You’re examining the profitability of a six-unit house building according to the following scenario. Each one of the six units collects $1, 000 per month. You estimate the first year’s operating expenses will be $28, 800. Your mortgage requires $126, 1000 down, loan points of $2, 940, and a monthly loan payment of $1, 956. You estimate your closing costs, i. e., escrow, title, inspections, and evaluation fees, at $2, 100.

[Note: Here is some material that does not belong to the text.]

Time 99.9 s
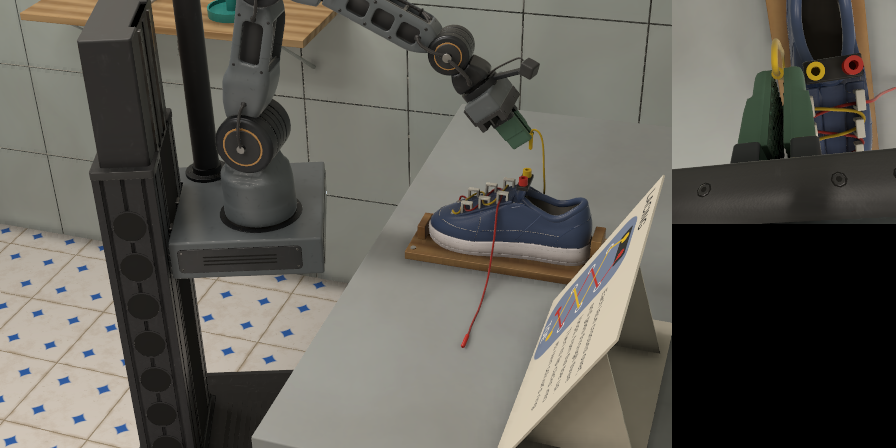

First, compute the annual cash flow:

Major Scheduled Income $72, 000 ((6 units x $1, 000) by 12)) less Operating Expenses associated with $28, 800 equals $43, 200 (Net Operating Income) less Home loan Payment $23, 472 ($1, 956 x 12) = $19, 728 Cash Flow

Next, compute your cash investment:

Down Payment of $126, 000 in addition Loan Points of $2, 940 plus Closing Costs of $2, 100 = $131, 040 Money Investment

Finally, compute CoC:

Cash on Cash Return = Annual Cash Flow / Cash Investment, or, $19, 728 / $131, 040 = 15. 06%

Okay, now let’s apply it.

You’re trying to decide where to invest $126, 000 money. You can invest it in a 3% T-Bill at your local bank or even, as you just discovered, you can purchase a six-unit rental income property and get a cash-on-cash return of fifteen. 06%. What do you do next? You might want to perform a full-blown real estate analysis on the real estate and look at some other key profits and measures. Though on the surface, the investment real estate appears to be the most prudent real estate investing choice, you can’t make a decision without having more information and a more complete real-estate analysis.

But here’s the caveat. Be sure to use credible property information for your analysis; confirm that everything the vendor or agent gives to you is definitely complete and accurate; compute most numbers and property data concisely and carefully.